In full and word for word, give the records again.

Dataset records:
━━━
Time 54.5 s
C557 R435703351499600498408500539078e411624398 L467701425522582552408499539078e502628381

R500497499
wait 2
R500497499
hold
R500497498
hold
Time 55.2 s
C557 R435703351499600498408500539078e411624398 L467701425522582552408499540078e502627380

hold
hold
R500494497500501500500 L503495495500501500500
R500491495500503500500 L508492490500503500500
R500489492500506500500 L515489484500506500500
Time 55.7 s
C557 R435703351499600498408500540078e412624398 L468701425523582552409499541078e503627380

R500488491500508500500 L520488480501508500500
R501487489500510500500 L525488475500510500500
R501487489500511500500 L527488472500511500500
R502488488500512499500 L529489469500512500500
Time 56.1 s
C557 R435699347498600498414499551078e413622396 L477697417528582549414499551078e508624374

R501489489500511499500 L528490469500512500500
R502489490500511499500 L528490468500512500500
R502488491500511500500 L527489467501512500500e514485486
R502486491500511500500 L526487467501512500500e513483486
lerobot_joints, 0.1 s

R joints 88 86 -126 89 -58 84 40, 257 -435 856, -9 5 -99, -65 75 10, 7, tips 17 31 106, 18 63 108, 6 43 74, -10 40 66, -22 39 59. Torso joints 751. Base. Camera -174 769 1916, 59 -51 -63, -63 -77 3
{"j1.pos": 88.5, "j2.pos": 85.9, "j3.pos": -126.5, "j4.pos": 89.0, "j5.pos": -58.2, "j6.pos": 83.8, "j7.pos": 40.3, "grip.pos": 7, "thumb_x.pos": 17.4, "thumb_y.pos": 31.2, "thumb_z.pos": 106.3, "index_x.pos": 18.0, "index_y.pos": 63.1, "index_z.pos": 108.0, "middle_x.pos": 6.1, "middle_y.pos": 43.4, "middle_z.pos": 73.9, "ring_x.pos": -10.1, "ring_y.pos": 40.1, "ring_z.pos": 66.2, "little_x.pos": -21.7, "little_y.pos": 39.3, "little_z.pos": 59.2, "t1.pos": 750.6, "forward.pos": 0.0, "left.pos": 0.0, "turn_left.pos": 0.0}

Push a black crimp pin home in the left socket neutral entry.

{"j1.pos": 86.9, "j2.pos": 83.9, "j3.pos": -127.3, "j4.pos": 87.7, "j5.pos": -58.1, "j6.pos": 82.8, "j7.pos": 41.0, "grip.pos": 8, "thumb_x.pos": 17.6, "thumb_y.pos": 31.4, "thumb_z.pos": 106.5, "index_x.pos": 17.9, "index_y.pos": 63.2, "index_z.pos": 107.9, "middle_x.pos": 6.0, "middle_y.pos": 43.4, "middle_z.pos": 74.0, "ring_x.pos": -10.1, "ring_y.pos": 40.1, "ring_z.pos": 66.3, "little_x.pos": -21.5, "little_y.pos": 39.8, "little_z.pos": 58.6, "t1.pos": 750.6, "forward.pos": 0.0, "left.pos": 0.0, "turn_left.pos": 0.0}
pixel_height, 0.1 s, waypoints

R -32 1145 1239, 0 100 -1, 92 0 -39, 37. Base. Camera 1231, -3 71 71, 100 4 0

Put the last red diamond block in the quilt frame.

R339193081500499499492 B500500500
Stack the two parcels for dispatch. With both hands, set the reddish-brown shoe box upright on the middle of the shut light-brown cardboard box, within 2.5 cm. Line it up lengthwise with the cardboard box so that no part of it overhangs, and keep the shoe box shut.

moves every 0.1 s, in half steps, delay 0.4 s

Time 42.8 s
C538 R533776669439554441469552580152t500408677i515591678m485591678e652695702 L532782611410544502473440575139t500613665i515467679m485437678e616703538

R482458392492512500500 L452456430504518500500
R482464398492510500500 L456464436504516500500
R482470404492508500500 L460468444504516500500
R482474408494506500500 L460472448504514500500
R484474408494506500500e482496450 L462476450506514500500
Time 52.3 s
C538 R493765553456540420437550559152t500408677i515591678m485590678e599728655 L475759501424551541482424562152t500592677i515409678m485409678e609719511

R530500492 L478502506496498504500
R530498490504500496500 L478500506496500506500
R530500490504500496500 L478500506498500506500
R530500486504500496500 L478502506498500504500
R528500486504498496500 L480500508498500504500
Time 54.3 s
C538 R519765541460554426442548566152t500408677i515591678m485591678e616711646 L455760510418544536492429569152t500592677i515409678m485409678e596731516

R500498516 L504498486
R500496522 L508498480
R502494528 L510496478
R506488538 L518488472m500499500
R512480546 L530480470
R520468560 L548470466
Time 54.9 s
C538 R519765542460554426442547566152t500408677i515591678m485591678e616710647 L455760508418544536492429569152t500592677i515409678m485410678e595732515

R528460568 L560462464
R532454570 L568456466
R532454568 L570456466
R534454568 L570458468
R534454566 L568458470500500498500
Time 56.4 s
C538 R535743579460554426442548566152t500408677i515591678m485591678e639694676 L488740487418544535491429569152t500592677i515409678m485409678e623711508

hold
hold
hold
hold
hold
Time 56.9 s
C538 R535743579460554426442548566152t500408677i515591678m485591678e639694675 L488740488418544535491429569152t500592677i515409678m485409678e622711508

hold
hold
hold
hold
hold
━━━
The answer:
Time 54.5 s
C557 R435703351499600498408500539078e411624398 L467701425522582552408499539078e502628381

R500497499
wait 2
R500497499
hold
R500497498
hold
Time 55.2 s
C557 R435703351499600498408500539078e411624398 L467701425522582552408499540078e502627380

hold
hold
R500494497500501500500 L503495495500501500500
R500491495500503500500 L508492490500503500500
R500489492500506500500 L515489484500506500500
Time 55.7 s
C557 R435703351499600498408500540078e412624398 L468701425523582552409499541078e503627380

R500488491500508500500 L520488480501508500500
R501487489500510500500 L525488475500510500500
R501487489500511500500 L527488472500511500500
R502488488500512499500 L529489469500512500500
Time 56.1 s
C557 R435699347498600498414499551078e413622396 L477697417528582549414499551078e508624374

R501489489500511499500 L528490469500512500500
R502489490500511499500 L528490468500512500500
R502488491500511500500 L527489467501512500500e514485486
R502486491500511500500 L526487467501512500500e513483486
lerobot_joints, 0.1 s

R joints 88 86 -126 89 -58 84 40, 257 -435 856, -9 5 -99, -65 75 10, 7, tips 17 31 106, 18 63 108, 6 43 74, -10 40 66, -22 39 59. Torso joints 751. Base. Camera -174 769 1916, 59 -51 -63, -63 -77 3
{"j1.pos": 88.5, "j2.pos": 85.9, "j3.pos": -126.5, "j4.pos": 89.0, "j5.pos": -58.2, "j6.pos": 83.8, "j7.pos": 40.3, "grip.pos": 7, "thumb_x.pos": 17.4, "thumb_y.pos": 31.2, "thumb_z.pos": 106.3, "index_x.pos": 18.0, "index_y.pos": 63.1, "index_z.pos": 108.0, "middle_x.pos": 6.1, "middle_y.pos": 43.4, "middle_z.pos": 73.9, "ring_x.pos": -10.1, "ring_y.pos": 40.1, "ring_z.pos": 66.2, "little_x.pos": -21.7, "little_y.pos": 39.3, "little_z.pos": 59.2, "t1.pos": 750.6, "forward.pos": 0.0, "left.pos": 0.0, "turn_left.pos": 0.0}

Push a black crimp pin home in the left socket neutral entry.

{"j1.pos": 86.9, "j2.pos": 83.9, "j3.pos": -127.3, "j4.pos": 87.7, "j5.pos": -58.1, "j6.pos": 82.8, "j7.pos": 41.0, "grip.pos": 8, "thumb_x.pos": 17.6, "thumb_y.pos": 31.4, "thumb_z.pos": 106.5, "index_x.pos": 17.9, "index_y.pos": 63.2, "index_z.pos": 107.9, "middle_x.pos": 6.0, "middle_y.pos": 43.4, "middle_z.pos": 74.0, "ring_x.pos": -10.1, "ring_y.pos": 40.1, "ring_z.pos": 66.3, "little_x.pos": -21.5, "little_y.pos": 39.8, "little_z.pos": 58.6, "t1.pos": 750.6, "forward.pos": 0.0, "left.pos": 0.0, "turn_left.pos": 0.0}
pixel_height, 0.1 s, waypoints

R -32 1145 1239, 0 100 -1, 92 0 -39, 37. Base. Camera 1231, -3 71 71, 100 4 0

Put the last red diamond block in the quilt frame.

R339193081500499499492 B500500500
Stack the two parcels for dispatch. With both hands, set the reddish-brown shoe box upright on the middle of the shut light-brown cardboard box, within 2.5 cm. Line it up lengthwise with the cardboard box so that no part of it overhangs, and keep the shoe box shut.

moves every 0.1 s, in half steps, delay 0.4 s

Time 42.8 s
C538 R533776669439554441469552580152t500408677i515591678m485591678e652695702 L532782611410544502473440575139t500613665i515467679m485437678e616703538

R482458392492512500500 L452456430504518500500
R482464398492510500500 L456464436504516500500
R482470404492508500500 L460468444504516500500
R482474408494506500500 L460472448504514500500
R484474408494506500500e482496450 L462476450506514500500
Time 52.3 s
C538 R493765553456540420437550559152t500408677i515591678m485590678e599728655 L475759501424551541482424562152t500592677i515409678m485409678e609719511

R530500492 L478502506496498504500
R530498490504500496500 L478500506496500506500
R530500490504500496500 L478500506498500506500
R530500486504500496500 L478502506498500504500
R528500486504498496500 L480500508498500504500
Time 54.3 s
C538 R519765541460554426442548566152t500408677i515591678m485591678e616711646 L455760510418544536492429569152t500592677i515409678m485409678e596731516

R500498516 L504498486
R500496522 L508498480
R502494528 L510496478
R506488538 L518488472m500499500
R512480546 L530480470
R520468560 L548470466
Time 54.9 s
C538 R519765542460554426442547566152t500408677i515591678m485591678e616710647 L455760508418544536492429569152t500592677i515409678m485410678e595732515

R528460568 L560462464
R532454570 L568456466
R532454568 L570456466
R534454568 L570458468
R534454566 L568458470500500498500
Time 56.4 s
C538 R535743579460554426442548566152t500408677i515591678m485591678e639694676 L488740487418544535491429569152t500592677i515409678m485409678e623711508

hold
hold
hold
hold
hold
Time 56.9 s
C538 R535743579460554426442548566152t500408677i515591678m485591678e639694675 L488740488418544535491429569152t500592677i515409678m485409678e622711508

hold
hold
hold
hold
hold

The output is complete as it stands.